ADD REPLY • link 16 days ago by Wayne ★ 2.0k

score 0 · Answer 1 · 2024-04-29

Although this probably doesn't qualify as programmatically retrieving positions, you can always do it by sequence alignments. This can be done two ways: 1) build a multiple sequence alignment yourself and inspect the alignment for catalytic triad positions; 2) use a hidden Markov model (or several of them) of your enzyme to align the sequences and then look for conserved residues. The latter option is much better but it assumes that you have a HMM.
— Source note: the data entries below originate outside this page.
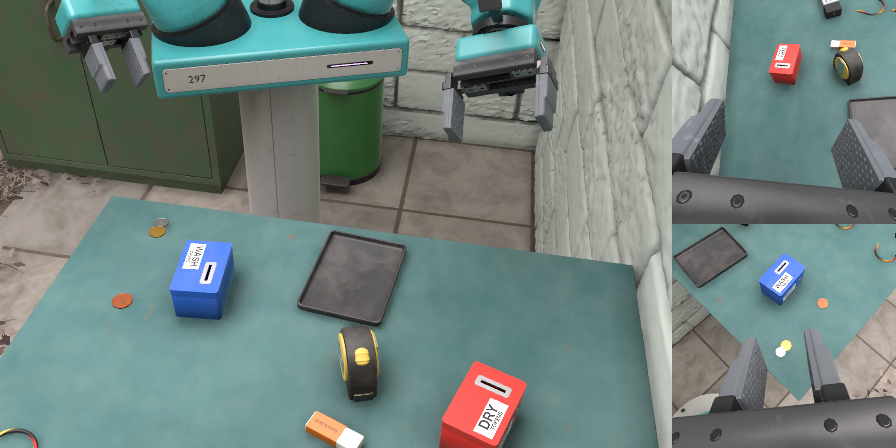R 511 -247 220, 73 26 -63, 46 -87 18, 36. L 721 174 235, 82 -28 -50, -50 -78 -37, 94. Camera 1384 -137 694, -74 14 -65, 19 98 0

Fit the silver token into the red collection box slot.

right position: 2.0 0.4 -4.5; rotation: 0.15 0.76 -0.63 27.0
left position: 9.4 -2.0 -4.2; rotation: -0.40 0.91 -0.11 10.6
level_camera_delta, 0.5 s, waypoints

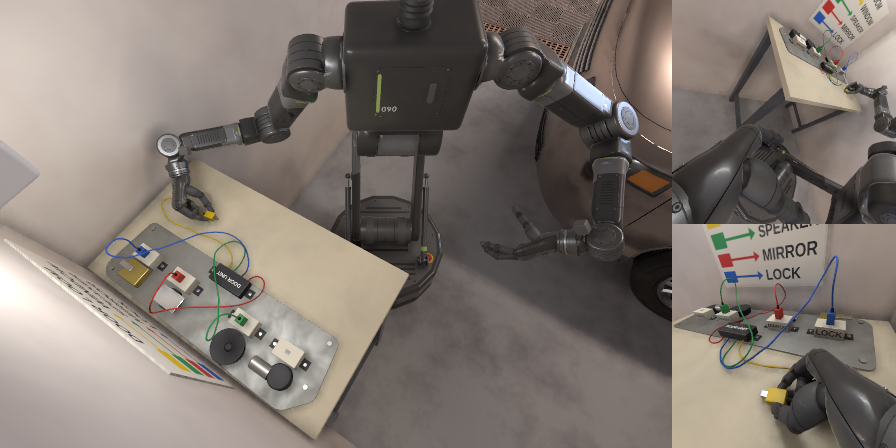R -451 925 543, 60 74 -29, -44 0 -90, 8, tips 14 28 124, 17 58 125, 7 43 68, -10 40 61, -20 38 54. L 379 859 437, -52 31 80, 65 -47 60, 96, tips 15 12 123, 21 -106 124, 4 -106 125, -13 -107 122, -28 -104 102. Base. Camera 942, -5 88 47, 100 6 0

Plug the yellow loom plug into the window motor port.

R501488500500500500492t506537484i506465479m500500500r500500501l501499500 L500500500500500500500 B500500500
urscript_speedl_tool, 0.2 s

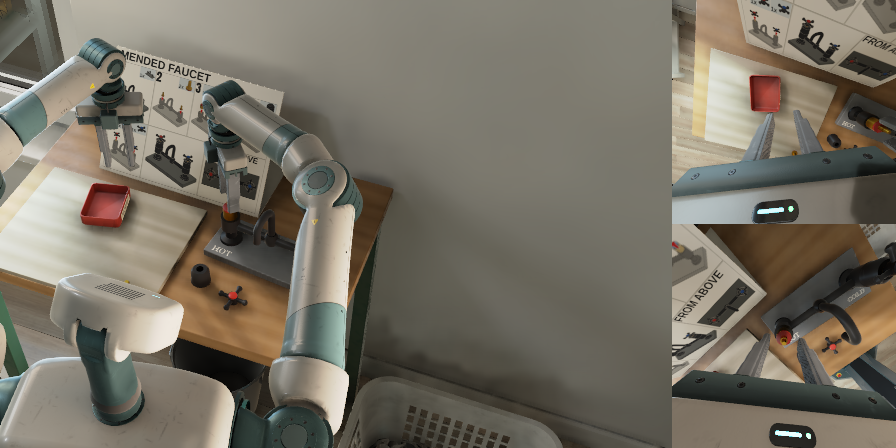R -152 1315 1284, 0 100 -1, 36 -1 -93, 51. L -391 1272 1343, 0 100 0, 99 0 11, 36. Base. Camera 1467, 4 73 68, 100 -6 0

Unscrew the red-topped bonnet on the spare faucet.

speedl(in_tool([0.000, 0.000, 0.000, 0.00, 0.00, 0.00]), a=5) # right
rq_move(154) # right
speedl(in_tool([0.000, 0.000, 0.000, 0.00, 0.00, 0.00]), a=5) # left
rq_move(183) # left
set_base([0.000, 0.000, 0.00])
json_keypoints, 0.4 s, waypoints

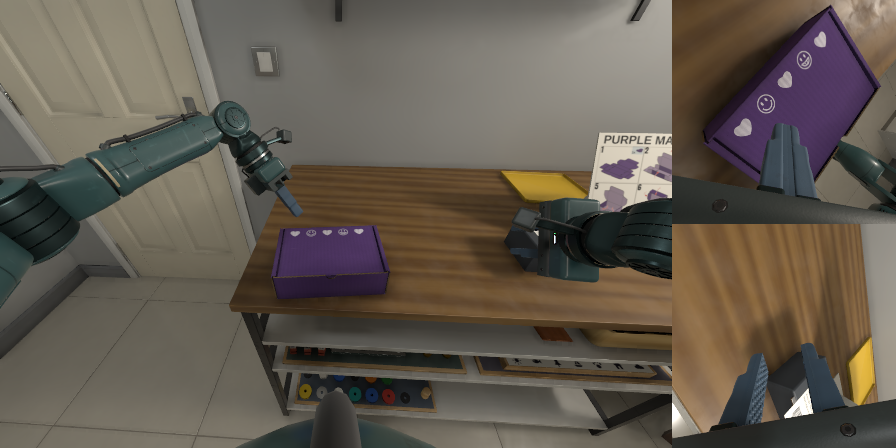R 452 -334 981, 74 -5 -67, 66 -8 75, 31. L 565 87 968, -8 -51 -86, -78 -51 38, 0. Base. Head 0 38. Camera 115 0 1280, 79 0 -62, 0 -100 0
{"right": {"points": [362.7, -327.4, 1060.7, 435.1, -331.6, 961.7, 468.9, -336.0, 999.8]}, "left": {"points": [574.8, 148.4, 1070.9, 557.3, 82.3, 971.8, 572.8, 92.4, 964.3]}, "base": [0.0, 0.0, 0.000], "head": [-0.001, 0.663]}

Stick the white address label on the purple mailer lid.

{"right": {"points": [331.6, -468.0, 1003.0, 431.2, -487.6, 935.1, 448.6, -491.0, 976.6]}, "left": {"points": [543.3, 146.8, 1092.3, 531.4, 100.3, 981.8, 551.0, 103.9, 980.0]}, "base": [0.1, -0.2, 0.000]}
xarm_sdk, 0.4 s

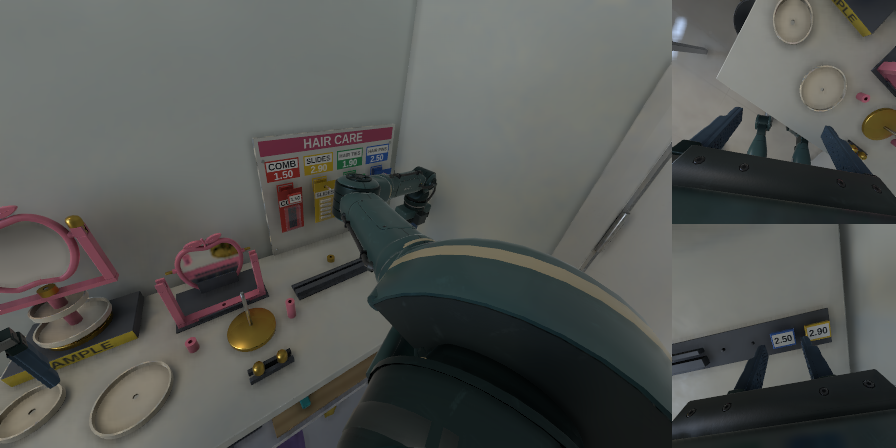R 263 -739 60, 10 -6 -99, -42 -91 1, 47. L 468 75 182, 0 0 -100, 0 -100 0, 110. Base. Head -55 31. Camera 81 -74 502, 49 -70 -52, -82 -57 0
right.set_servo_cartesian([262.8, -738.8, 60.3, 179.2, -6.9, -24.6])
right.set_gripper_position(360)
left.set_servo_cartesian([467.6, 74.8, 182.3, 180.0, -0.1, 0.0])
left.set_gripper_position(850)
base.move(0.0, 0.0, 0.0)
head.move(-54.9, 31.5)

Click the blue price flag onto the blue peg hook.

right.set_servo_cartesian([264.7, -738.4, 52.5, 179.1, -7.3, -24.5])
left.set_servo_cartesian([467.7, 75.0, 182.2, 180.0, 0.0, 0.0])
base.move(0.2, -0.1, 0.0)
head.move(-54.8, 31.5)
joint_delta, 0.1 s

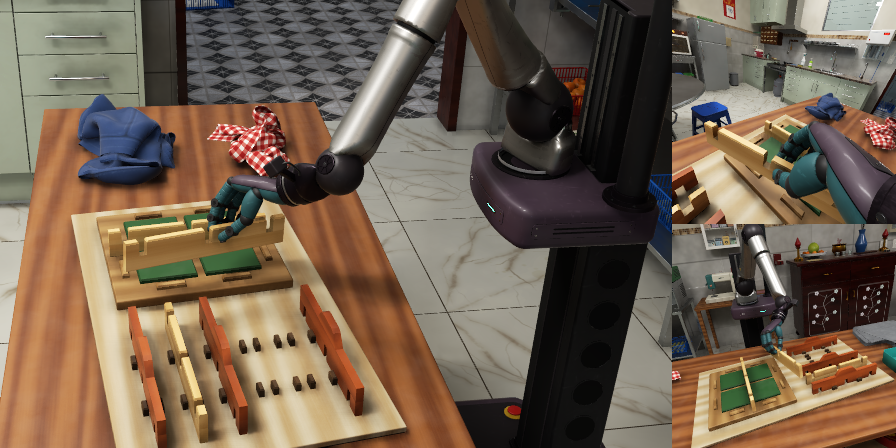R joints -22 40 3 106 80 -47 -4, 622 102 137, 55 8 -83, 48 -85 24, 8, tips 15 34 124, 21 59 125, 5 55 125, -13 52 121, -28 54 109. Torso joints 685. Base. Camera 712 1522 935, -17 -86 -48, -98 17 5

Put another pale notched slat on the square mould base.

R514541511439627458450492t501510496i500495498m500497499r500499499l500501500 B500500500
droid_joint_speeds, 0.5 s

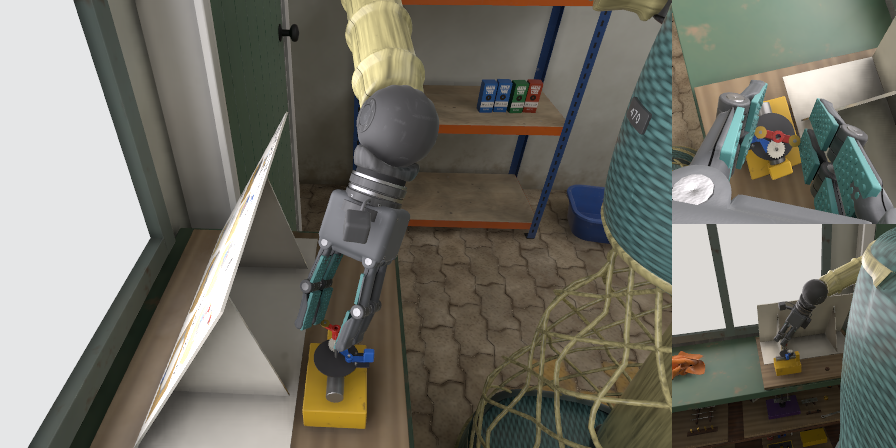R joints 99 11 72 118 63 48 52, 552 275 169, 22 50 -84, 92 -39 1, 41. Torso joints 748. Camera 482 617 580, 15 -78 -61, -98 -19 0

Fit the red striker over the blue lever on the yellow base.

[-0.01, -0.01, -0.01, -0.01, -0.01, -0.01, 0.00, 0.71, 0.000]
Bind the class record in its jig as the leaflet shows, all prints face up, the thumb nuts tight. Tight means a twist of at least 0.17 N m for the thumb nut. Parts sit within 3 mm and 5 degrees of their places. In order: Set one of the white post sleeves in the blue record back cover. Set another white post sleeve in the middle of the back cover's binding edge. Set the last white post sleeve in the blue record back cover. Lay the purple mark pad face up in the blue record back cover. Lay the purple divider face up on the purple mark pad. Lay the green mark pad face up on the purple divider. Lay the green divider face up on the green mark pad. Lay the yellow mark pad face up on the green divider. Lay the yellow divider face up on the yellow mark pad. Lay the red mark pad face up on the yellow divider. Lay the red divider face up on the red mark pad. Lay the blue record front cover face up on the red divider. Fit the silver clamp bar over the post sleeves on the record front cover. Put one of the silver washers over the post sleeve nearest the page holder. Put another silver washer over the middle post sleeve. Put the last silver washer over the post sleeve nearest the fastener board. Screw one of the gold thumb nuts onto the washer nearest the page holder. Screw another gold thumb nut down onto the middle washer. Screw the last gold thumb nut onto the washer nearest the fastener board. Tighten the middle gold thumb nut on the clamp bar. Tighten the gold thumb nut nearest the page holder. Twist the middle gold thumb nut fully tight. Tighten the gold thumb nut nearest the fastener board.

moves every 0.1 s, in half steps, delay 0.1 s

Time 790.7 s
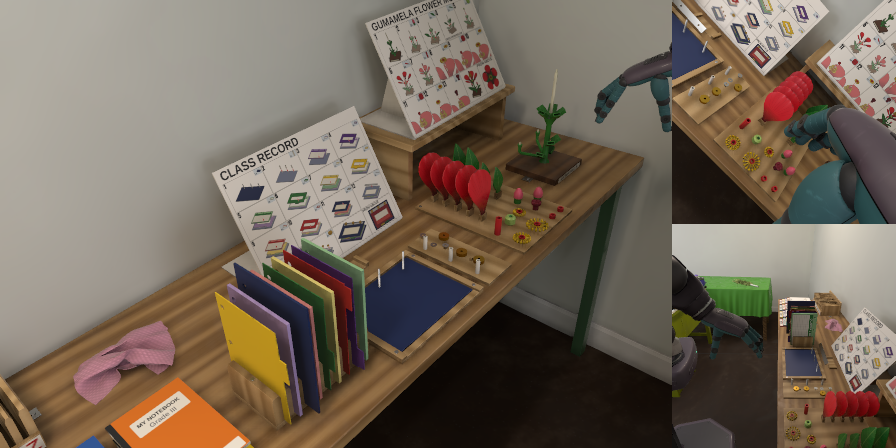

score 0 · Answer 2 · 2024-04-30

This can be done via SPARQL at the UniProt.org sparql endpoint

PREFIX rdfs: <http://www.w3.org/2000/01/rdf-schema#>
PREFIX faldo: <http://biohackathon.org/resource/faldo#>
PREFIX up: <http://purl.uniprot.org/core/>
SELECT ?protein ?enzyme ?activeSitePosition
WHERE {
  #Enzymes that are hydrolase
  ?enzyme rdfs:subClassOf <http://purl.uniprot.org/enzyme/3.-.-.-> .
  #UniProt entries with an EC classification
  ?protein up:enzyme|up:annotation/up:catalyticActivity/up:enzymeClass ?enzyme ;
       up:annotation ?activeSiteAnnotation .
 ?activeSiteAnnotation a up:Active_Site_Annotation ;
                       up:range ?activeSiteAnnotationRange .
 ?activeSiteAnnotationRange faldo:begin/faldo:position ?activeSitePosition .
}

However, this query not select for active site triads. Nor for only plastics, and the active sites might not be associated with the hydrolase activity as in for example HIS4_ARATH

The plastics could be found with the structured catalytics activities tag if you could define 'plastics' in terms of Rhea and ChEBI. Triads can be selected with a GROUP BY ?protein ?enzyme and HAVING(COUNT(?activeSitePosition) = 3) added at the end of the query. This triads may have false positives/negatives due this multifunction enzymes.